Der circa 0,5 bis 1 mm große Parasit lebt zwischen der Oberhaut und der Lederhaut sowie im Epithel der Kiemen der Wirtstiere. Verkapselt unter einer weißen Schicht dienen ihm Haut und Kiemengewebe des Fisches als Nahrung. Sobald er fortpflanzungsfähig ist, durchbricht er die Haut des Wirtes, der dabei erhebliche Verletzungen erleidet. Der Parasit sinkt zu Boden, wo er mit der Bildung von Zysten beginnt. In diesen bilden sich bis zu 1000 sogenannte Schwärmer, die auf der Suche nach einem neuen Wirt frei durchs Wasser schwimmen. Im Erwachsenenstadium ist Ichthyophthirius multifilis als weißes Pünktchen mit bloßem Auge zu erkennen. Charakteristisch ist der hufeisenförmige Großkern in seinem Inneren, der ihn unverwechselbar macht.

Die Infektion mit Ichthyophthirius multifilis beginnt meist mit wenigen weißen Pünktchen an den Flossen und breitet sich später auf dem ganzen Körper des Koi aus. Bei einem Massenbefall verbinden sich die Pünktchen zu weißen Plaquen. Die betroffenen Fische leiden unter einem starken Juckreiz und scheuern sich heftig. Flossenklemmen und Atemnot gehören ebenfalls zu den typischen Symptomen der Ichthyopthiriose, in deren Verlauf das Wirtstier zunehmend apathischer wird und abmagert.

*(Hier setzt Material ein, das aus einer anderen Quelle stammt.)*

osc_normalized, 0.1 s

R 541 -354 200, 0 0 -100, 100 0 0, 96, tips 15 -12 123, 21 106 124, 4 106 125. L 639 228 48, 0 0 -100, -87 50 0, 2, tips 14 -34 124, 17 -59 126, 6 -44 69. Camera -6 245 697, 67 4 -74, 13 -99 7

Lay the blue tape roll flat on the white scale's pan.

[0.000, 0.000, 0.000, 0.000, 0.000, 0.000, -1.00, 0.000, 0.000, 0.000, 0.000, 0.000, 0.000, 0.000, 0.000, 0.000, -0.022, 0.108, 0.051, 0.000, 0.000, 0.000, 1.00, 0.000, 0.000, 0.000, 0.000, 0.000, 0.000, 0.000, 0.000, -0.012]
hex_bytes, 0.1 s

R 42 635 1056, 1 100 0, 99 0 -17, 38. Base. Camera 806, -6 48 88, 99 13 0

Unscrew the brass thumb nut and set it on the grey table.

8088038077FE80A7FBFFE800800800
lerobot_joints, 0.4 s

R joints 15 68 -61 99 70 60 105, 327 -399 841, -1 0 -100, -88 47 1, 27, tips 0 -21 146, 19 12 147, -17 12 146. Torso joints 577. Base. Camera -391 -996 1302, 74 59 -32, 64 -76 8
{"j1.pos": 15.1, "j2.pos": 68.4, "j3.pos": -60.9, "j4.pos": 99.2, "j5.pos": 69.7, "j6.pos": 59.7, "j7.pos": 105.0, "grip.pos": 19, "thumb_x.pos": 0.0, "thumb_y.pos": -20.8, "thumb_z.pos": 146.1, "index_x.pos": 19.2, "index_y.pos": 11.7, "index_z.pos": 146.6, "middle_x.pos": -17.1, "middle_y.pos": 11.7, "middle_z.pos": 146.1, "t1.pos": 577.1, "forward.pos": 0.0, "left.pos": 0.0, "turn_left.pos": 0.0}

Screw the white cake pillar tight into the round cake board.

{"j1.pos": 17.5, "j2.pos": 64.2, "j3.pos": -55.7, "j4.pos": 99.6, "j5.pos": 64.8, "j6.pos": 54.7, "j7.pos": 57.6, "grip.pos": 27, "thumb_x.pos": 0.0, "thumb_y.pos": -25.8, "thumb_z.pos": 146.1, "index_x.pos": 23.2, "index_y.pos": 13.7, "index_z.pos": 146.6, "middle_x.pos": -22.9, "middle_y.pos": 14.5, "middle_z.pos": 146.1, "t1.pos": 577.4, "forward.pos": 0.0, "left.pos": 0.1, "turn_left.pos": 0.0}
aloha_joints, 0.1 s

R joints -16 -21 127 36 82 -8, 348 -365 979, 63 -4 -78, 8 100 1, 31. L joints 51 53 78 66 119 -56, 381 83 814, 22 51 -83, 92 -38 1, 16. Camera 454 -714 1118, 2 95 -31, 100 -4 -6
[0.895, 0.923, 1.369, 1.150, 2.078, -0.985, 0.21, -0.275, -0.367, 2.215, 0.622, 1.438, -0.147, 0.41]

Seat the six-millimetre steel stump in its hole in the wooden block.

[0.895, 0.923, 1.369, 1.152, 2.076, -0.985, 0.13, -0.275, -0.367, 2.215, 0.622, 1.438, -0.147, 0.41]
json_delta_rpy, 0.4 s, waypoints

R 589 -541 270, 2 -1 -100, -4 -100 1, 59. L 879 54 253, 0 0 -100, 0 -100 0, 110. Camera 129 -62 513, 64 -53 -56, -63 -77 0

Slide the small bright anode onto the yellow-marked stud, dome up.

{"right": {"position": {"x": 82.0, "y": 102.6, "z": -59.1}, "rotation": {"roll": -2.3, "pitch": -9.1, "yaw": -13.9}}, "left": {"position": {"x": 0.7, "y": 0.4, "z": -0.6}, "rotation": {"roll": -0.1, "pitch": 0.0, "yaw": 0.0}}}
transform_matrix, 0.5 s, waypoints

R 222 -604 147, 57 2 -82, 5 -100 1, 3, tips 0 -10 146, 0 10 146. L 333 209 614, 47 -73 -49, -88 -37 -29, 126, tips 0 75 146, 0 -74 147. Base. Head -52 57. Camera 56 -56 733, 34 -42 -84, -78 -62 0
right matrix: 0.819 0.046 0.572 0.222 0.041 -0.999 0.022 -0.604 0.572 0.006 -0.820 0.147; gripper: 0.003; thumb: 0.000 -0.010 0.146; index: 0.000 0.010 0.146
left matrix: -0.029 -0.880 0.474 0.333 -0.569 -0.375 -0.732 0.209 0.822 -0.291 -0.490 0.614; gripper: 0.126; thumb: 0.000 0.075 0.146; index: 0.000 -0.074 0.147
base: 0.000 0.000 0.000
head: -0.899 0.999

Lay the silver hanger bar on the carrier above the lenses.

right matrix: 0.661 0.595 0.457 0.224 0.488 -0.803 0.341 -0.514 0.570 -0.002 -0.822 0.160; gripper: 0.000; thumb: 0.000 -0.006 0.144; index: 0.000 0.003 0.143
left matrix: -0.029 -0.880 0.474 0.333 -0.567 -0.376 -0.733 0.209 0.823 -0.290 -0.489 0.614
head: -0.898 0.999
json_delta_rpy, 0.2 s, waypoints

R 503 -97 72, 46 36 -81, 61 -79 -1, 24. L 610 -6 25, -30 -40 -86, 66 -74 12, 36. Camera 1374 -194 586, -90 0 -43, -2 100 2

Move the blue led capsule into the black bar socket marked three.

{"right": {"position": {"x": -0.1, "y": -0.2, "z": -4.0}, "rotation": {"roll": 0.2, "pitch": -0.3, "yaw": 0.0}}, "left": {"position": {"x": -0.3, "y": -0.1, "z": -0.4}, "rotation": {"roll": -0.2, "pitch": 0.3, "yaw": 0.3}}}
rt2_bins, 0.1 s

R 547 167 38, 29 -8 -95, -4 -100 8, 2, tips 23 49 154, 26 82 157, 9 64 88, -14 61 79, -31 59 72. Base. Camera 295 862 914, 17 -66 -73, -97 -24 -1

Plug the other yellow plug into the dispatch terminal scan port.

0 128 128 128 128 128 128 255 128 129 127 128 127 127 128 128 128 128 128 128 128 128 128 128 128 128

Während er in der Haut des Wirtes heranwächst, lässt sich Ichthyophthirius multifilis nicht direkt bekämpfen. Somit richtet sich die Behandlung gegen die frei schwimmenden Schwärmer. Diese können mithilfe von Farbstoffen wie Malachitgrün leicht abgetötet werden. Koihalter sollten allerdings dringend die Dosierungsanweisungen beachten, da eine Unterdosierung die Entwicklung resistenter Stämme bewirken würde. Da die verkapselten Fressstadien hierdurch nicht vernichtet werden, muss die Behandlung mehrmals im Abstand von jeweils vier Tagen erfolgen, um erfolgreich zu sein.